If 1. means everyone enjoying a game then Descent covers this, otherwise how does a DM "win".

2. Uhm, you realize Descent now has rules for campign play over numerous games right? http://www.rpg.net/reviews/archive/13/13845.phtml

3.Ok, Descent has expansions as well.

5. If different players take turns being the Overlord how is this not cooperative?

In other words, in all seriousness what do you feel differentiates this from what you want out of D&D? I'm not being snarky, just curious.
 

Imaro said:
If 1. means everyone enjoying a game then Descent covers this, otherwise how does a DM "win".

I realise that you have to be told everything at least 2 times, but there is more to being a non-adversarial DM than ensuring everyone enjoys the game.

2. Uhm, you realize Descent now has rules for campign play over numerous games right? http://www.rpg.net/reviews/archive/13/13845.phtml

There is more to heaven and earth, Horatio, than a dungeon.

3.Ok, Descent has expansions as well.

Psst. Noncombat as well as combat.

5. If different players take turns being the Overlord how is this not cooperative?

... you can't be serious.

In other words, in all seriousness what do you feel differentiates this from what you want out of D&D? I'm not being snarky, just curious.

So. Why don't you play Dogs in the Vineyard?
 

There's one point I'd like to make that I haven't seen yet:

"Encounter" does not equal "Fight", though some people are making that assumption.

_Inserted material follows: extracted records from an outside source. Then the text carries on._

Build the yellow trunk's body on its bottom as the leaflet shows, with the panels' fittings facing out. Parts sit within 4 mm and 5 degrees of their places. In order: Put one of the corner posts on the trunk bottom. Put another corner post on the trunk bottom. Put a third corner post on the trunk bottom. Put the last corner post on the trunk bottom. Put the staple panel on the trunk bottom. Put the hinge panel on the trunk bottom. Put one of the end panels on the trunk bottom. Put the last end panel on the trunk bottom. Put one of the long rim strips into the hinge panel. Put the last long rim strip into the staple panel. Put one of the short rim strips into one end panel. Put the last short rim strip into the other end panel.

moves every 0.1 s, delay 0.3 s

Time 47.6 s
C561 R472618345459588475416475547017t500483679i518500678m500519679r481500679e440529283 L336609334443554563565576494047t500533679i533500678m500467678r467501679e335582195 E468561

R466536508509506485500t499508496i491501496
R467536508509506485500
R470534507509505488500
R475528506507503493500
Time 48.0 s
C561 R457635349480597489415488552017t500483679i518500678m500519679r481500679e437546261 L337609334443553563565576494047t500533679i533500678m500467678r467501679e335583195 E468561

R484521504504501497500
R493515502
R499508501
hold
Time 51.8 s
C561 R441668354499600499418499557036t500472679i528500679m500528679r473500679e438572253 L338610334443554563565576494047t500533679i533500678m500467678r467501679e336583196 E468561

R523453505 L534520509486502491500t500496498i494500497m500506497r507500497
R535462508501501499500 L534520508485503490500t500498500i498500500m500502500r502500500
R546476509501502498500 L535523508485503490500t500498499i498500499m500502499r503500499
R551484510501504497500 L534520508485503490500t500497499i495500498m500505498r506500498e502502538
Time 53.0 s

In the way the 4e DMG uses it, "encounter" means "important scene that moves the plot or action of the game." That's why the DMG focuses on cutting out stuff not important to the "encounter". If the example gate guards serve no purpose to the adventure, if it doesn't matter whether the PCs pass the guards now or 2 hours from now, then what the DMG is saying is not to dwell on that interaction too much. If on the other hand, the guards stand between the party and the prince who's gonna get murdered in the next hour, then it's an important scene or "encounter", and worth using a skill check/challenge on, or an encounter or daily utility power, or, at the bottom end of the rung, FIGHT past the guards and try to save the prince with the CITY GUARD on your tail.